Mourning and Militancy Revisited
My oral history project was inspired by the conviction that it is important to remember activism in order to plan for the future, and I was concerned by how quickly the record of AIDS activism was being lost only a decade later, despite an impressive amount of documentation left by the rich forms of cultural activism that have been central to ACT UP. If the AIDS activist movement that I had been a part of could be so ephemeral, I wondered what I didn't know about previous generations of activism. How might the effects of activism continue even when more visible movements end? Oral history made it possible to address this question, since I could ask AIDS activists about how their lives had continued to be affected even after their involvement with ACT UP in order to trace the ongoing legacy of their activism.
As a vivid example of how trauma can be addressed by collective and public cultural formations, activism also contributed to my larger project of developing approaches to trauma that don't medicalize or pathologize it. My efforts to wrest authority over trauma discourses away from clinical psychology have been partly informed by the example of the history of sexuality. No longer considered a disease to be cured, homosexuality and other non-normative sexualities have been resituated as a resource for the construction of cultures and publics. Similarly, the experience of trauma, rather than marking people as abnormal, can be understood as a foundation for the construction of new identities and communities.

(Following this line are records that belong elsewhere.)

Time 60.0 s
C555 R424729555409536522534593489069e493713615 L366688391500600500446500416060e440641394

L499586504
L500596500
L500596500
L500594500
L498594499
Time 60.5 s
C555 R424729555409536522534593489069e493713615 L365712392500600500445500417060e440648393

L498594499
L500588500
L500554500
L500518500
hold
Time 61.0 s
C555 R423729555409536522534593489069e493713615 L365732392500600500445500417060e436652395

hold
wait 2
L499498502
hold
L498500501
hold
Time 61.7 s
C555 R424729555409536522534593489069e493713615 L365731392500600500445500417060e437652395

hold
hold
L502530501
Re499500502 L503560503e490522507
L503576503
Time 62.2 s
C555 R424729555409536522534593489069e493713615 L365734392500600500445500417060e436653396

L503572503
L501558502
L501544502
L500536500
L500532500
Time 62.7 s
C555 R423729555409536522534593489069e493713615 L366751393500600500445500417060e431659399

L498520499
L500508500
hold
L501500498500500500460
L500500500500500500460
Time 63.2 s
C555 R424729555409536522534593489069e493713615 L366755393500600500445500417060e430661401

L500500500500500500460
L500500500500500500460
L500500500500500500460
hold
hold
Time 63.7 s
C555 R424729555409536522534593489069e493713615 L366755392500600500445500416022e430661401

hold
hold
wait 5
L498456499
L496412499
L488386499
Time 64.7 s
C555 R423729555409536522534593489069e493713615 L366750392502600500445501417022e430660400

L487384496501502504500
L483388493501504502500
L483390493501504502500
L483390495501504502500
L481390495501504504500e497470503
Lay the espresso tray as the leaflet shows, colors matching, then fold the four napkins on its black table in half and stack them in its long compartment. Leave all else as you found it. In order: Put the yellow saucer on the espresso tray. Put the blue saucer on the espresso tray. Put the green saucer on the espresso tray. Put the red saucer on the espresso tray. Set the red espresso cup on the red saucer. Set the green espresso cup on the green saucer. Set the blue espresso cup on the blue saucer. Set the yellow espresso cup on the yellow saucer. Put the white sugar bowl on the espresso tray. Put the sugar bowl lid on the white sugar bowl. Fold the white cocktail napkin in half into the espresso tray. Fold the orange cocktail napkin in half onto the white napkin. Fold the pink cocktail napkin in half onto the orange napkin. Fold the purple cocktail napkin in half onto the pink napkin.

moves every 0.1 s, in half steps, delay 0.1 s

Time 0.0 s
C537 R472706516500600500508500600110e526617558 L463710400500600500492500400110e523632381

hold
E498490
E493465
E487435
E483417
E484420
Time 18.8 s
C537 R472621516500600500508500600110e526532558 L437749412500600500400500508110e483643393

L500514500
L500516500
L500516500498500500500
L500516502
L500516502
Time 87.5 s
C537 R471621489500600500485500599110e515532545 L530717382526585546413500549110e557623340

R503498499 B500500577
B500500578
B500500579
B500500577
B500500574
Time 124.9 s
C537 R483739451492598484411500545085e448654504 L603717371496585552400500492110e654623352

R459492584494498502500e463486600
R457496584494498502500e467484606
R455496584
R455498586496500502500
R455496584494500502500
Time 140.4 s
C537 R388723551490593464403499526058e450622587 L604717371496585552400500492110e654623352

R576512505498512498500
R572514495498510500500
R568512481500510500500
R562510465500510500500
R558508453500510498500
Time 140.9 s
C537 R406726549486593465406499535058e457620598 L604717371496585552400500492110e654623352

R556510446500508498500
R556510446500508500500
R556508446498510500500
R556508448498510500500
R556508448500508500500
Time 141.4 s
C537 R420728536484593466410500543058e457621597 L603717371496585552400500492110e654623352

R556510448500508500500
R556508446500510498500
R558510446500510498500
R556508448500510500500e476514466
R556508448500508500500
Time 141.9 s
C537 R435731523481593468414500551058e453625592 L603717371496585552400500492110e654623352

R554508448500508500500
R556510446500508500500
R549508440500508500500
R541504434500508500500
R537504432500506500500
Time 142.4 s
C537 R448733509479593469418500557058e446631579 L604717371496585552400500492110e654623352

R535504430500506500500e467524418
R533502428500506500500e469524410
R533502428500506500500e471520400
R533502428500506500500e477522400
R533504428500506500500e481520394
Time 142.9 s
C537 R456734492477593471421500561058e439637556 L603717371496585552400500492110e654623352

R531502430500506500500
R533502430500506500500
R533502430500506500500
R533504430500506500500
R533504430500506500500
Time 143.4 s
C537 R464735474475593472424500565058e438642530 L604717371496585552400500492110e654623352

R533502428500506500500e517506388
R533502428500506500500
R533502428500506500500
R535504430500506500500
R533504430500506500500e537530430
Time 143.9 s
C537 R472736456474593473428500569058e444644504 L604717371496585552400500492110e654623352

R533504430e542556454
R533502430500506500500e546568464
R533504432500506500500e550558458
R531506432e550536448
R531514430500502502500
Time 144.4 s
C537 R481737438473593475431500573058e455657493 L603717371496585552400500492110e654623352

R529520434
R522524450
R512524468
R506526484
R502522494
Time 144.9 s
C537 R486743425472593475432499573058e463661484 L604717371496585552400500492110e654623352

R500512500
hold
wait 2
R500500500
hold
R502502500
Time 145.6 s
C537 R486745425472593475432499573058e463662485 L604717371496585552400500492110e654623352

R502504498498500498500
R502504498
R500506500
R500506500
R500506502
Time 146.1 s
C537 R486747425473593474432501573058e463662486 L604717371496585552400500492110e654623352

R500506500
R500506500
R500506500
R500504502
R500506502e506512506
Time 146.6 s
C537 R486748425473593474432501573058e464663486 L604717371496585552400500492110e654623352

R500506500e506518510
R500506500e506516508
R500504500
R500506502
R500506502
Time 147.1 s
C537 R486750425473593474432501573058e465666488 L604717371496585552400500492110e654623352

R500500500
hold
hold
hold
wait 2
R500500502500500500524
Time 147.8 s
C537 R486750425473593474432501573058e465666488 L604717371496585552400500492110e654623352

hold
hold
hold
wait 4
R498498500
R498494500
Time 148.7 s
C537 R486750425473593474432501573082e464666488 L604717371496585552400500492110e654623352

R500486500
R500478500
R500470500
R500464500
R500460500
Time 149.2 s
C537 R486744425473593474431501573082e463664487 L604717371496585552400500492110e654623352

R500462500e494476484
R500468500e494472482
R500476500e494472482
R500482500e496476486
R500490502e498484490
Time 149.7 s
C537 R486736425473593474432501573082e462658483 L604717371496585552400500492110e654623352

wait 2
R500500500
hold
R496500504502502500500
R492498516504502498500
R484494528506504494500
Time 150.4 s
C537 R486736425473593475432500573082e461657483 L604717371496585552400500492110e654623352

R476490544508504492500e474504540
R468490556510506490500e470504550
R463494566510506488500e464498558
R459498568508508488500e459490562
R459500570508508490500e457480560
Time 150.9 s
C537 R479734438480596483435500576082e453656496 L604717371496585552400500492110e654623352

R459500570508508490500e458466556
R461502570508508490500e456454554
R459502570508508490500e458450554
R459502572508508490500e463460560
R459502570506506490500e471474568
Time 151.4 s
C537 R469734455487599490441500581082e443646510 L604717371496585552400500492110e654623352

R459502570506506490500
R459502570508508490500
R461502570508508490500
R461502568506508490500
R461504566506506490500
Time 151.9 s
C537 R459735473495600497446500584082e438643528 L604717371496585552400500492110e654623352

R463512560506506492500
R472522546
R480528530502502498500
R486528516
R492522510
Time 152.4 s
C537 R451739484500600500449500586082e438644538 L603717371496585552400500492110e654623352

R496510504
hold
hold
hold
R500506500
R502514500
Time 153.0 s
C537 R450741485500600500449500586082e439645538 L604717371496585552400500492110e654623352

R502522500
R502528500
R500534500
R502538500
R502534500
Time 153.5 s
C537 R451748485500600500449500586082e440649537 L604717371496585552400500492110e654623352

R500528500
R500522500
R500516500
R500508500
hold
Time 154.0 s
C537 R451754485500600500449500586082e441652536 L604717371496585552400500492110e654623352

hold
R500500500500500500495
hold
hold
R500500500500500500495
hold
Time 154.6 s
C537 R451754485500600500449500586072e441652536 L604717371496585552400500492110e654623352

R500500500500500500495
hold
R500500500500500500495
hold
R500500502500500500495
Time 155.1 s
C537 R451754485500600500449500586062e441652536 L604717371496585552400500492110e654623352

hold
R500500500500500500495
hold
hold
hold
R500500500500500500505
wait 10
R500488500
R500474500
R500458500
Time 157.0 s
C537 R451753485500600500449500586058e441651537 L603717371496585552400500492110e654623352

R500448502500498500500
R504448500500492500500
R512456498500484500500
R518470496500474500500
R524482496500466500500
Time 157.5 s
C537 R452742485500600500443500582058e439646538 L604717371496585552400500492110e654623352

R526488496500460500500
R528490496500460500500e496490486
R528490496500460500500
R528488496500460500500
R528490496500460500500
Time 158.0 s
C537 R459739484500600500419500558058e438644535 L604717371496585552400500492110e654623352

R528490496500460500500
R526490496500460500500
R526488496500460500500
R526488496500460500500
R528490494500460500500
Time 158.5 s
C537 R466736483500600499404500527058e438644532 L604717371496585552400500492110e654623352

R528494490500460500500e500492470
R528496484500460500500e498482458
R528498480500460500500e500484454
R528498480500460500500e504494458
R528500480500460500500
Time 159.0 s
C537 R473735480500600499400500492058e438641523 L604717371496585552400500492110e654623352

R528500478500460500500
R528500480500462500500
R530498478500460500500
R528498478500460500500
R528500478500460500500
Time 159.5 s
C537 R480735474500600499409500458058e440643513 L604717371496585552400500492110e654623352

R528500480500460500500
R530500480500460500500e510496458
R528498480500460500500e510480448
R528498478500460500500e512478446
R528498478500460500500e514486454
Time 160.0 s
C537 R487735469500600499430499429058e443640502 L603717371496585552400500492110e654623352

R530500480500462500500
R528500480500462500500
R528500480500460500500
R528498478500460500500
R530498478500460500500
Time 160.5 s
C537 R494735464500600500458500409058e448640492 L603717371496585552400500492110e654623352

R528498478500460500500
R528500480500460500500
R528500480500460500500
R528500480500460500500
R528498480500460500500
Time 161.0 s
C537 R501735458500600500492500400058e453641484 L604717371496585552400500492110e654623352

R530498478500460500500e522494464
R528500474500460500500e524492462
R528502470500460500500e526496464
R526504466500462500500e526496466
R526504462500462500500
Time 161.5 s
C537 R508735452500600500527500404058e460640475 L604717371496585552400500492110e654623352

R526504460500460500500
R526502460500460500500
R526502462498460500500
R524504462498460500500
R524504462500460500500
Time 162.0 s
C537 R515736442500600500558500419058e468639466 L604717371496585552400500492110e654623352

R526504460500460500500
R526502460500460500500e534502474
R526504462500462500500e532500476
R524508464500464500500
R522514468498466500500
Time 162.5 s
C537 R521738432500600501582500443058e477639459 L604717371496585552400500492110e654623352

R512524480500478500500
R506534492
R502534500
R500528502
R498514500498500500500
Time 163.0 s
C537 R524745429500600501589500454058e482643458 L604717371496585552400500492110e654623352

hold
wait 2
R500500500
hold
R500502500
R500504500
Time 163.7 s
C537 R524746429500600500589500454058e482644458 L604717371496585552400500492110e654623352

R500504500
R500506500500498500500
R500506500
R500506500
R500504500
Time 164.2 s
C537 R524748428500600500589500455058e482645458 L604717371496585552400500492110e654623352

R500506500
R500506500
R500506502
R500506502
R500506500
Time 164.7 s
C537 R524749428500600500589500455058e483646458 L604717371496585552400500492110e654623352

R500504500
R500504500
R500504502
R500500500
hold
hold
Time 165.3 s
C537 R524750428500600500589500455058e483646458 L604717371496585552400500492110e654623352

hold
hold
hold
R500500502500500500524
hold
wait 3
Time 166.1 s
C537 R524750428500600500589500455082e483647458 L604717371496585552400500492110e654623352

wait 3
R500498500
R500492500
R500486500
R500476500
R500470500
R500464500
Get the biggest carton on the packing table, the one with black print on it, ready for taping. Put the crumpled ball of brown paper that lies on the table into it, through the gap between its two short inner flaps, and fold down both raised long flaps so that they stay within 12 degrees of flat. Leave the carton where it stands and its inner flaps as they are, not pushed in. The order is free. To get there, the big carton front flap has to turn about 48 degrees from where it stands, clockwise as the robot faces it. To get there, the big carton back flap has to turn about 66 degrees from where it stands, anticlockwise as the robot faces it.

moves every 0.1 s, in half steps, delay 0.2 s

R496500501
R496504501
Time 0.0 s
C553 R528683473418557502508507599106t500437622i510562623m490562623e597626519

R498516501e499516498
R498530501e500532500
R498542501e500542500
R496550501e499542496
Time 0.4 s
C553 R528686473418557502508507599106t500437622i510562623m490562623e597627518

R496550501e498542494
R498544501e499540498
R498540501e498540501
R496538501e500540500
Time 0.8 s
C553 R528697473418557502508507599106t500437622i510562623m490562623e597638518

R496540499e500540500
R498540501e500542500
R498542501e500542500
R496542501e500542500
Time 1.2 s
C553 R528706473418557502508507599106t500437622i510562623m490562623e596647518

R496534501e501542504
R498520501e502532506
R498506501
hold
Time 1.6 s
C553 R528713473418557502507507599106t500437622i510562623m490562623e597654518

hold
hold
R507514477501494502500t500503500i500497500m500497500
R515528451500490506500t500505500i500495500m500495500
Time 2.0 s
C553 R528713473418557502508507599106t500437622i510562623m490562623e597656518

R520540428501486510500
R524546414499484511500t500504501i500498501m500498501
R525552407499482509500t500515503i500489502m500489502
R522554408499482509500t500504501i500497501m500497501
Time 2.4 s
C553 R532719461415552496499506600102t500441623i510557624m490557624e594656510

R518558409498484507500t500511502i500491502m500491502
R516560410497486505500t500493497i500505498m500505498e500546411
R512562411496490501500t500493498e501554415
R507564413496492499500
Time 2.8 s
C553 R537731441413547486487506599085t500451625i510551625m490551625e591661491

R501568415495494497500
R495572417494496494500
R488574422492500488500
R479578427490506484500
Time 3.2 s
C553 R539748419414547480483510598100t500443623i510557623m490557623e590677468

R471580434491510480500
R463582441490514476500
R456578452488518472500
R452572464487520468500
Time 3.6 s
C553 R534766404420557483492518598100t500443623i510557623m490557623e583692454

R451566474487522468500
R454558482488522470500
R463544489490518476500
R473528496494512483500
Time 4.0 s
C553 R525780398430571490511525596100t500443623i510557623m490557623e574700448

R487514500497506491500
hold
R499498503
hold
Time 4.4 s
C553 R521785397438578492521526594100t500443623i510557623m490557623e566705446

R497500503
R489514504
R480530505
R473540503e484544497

As part of my aim of showing how queer approaches to loss and trauma are instructive for thinking about trauma more generally, I want to focus on how queer or gay and lesbian responses to the AIDS crisis have transformed practices of mourning and brought them within the orbit of activism, and I want to suggest the implications of this nexus of mourning and militancy for oral histories of activism. One of the hardships faced by gay men in the 1980s was the lack of public attention to the deaths and losses of AIDS because of the homophobic dismissal of those who were not seen as innocent or average citizens. Traditional forms of mourning were often denied, compounding the trauma of loss, or funerals kept the dead closeted, erasing the grief of lovers and friends. Yet, gay communities also reinvented rituals of mourning, producing new forms of public funerals that incorporated sexuality and camp. Public funerals have also provided occasions for merging activism with mourning as evident in the following remarks by David Wojnarowicz, the visual artist who died in 1992:
I worry that friends will slowly become professional pallbearers, waiting for each death, of their lovers, friends and neighbors, and polishing their funeral speeches; perfecting their rituals of death rather than a relatively simple ritual of life such as screaming in the streets. I worry because of the urgency of the situation, because of seeing death coming in from the edges of abstraction where those with the luxury of time have cast it. I imagine what it would be like if friends had a demonstration each time a lover or a friend or a stranger died of AIDS. I imagine what it would be like if, each time a lover, friend or stranger died of this disease, their friends, lovers or neighbors would take the dead body and drive with it in a car a hundred miles an hour to washington d.c. and blast through the gates of the white house and come to a screeching halt before the entrance and dump their lifeless form on the front steps. It would be comforting to see those friends, neighbors, lovers and strangers mark time and place and history in such a public way. (122)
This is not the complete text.